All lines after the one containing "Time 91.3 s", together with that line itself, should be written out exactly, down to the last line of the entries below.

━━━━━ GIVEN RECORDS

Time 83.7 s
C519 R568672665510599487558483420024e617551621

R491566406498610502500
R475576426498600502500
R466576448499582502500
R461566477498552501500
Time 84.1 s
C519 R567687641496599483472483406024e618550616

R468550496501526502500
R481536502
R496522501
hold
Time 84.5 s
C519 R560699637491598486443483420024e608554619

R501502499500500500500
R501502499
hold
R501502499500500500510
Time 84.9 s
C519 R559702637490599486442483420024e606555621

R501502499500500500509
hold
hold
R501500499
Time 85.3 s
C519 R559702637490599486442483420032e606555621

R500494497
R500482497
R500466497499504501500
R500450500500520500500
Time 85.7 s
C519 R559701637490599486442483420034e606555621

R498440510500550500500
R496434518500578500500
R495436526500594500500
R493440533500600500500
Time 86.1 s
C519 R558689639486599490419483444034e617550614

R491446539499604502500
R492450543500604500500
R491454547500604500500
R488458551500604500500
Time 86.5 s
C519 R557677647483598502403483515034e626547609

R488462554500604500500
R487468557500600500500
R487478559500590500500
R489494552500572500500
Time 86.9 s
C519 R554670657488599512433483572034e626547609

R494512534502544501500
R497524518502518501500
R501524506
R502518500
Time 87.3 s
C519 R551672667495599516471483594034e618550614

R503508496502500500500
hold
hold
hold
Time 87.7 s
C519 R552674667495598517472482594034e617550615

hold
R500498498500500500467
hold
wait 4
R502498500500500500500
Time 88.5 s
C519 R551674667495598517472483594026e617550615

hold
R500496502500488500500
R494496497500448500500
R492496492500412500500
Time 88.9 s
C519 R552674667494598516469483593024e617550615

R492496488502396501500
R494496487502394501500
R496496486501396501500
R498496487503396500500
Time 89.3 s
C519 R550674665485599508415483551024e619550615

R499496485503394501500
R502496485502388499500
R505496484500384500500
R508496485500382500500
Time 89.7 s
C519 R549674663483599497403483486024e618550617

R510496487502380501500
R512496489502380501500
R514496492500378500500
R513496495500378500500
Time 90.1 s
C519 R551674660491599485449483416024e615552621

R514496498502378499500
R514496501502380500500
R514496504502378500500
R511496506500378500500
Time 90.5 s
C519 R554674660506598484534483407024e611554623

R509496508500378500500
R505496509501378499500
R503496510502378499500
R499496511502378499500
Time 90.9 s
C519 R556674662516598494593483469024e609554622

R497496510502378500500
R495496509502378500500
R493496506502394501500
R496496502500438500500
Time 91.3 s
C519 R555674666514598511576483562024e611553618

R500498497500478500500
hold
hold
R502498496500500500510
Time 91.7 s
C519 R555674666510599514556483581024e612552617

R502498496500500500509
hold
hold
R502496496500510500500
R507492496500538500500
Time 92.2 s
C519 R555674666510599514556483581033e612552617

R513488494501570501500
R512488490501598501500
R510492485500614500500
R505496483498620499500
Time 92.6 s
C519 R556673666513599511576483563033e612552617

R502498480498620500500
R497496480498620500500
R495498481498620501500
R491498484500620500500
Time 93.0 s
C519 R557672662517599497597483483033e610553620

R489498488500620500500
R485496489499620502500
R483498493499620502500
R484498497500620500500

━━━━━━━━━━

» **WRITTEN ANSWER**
Time 91.3 s
C519 R555674666514598511576483562024e611553618

R500498497500478500500
hold
hold
R502498496500500500510
Time 91.7 s
C519 R555674666510599514556483581024e612552617

R502498496500500500509
hold
hold
R502496496500510500500
R507492496500538500500
Time 92.2 s
C519 R555674666510599514556483581033e612552617

R513488494501570501500
R512488490501598501500
R510492485500614500500
R505496483498620499500
Time 92.6 s
C519 R556673666513599511576483563033e612552617

R502498480498620500500
R497496480498620500500
R495498481498620501500
R491498484500620500500
Time 93.0 s
C519 R557672662517599497597483483033e610553620

R489498488500620500500
R485496489499620502500
R483498493499620502500
R484498497500620500500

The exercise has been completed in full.